* THE STIMULUS PROGRESSION *
> audc >
AUDC’s “the Stimulus Progression” explores
the creation of a culture of horizontality by General George Owen Squier, the
Muzak Corporation, aviation, and modern telecommunications. The location of
the Gardenlab Experiment within the former Southern California Cooperative Wind
Tunnel recalls that Squier’s invention of both multiplexy – the
ability to transmit more than one signal over a wire and the basic foundation
of modern telecommunications – and Muzak, the canned music that manipulated
our emotions while masking background sounds, took place in the context of aviation.
While serving as the Chief Signal Officer of the Army Signal Corps Squier became
interested in the experiments of the Wright brothers. After riding as the first
passenger in an airplane in 1908, Squier set up the Air Service, a forerunner
of today’s Air Force.
The Stimulus Progression is an investigation into how these forces link together
to reshape our environment. Beginning from these sources, AUDC will construct
an interactive installation composed of models, drawings, new media and sound
installations to cultivate an ecosystem of media.

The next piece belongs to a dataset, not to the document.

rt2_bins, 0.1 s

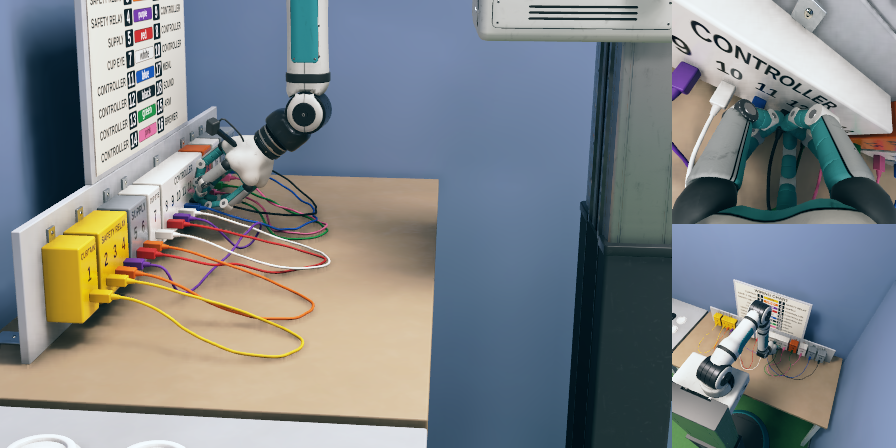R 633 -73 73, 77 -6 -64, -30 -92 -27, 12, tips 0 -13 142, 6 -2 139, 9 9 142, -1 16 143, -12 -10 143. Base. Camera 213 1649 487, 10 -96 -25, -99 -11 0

AUDC was formed by Robert Sumrell [Woodbury University] and Kazys Varnelis [SCI-Arc] in 2001 as a nonprofit collective that works between, and beyond, both architectural design, historical research, and information design. AUDC's goal is to speculatively investigate the contemporary city using the tools of the architect, the historian, and the designer. AUDC blurs traditional divisions between media by working simultaneously in print, web, video, photography, drawings, models, dioramas, and installations while addressing the particularities of each medium. Likewise, AUDC breaks down the boundaries between theory and practice by uniting both scholarship and creative work.
> bios >
robert sumrell graduated with distinction from the Southern California Institute of Architecture's Master's of Architecture program. Robert Sumrell teaches in the architecture program at Woodbury University. His thesis, which forms the basis of the Superbrutalism project, received the school's award for best thesis. Robert's research focuses on how architecture can help articulate the individual in mass-produced society. Robert is a scholar of the 1960s Italian anti-design movement as well as 1980s furniture by Memphis. He is also interested in sustainable design, sprawl, and theology.
kazys varnelis has a doctorate in the History of Architecture and Urbanism from Cornell University and teaches in the Southern California Institute of Architecture's history-theory faculty. Kazys's research spans the history of cities, the influence of telecommunications on urbanity, nature and ecology, and late modern architecture. His web site, varnelis.net contains more information and samples of his scholarly work.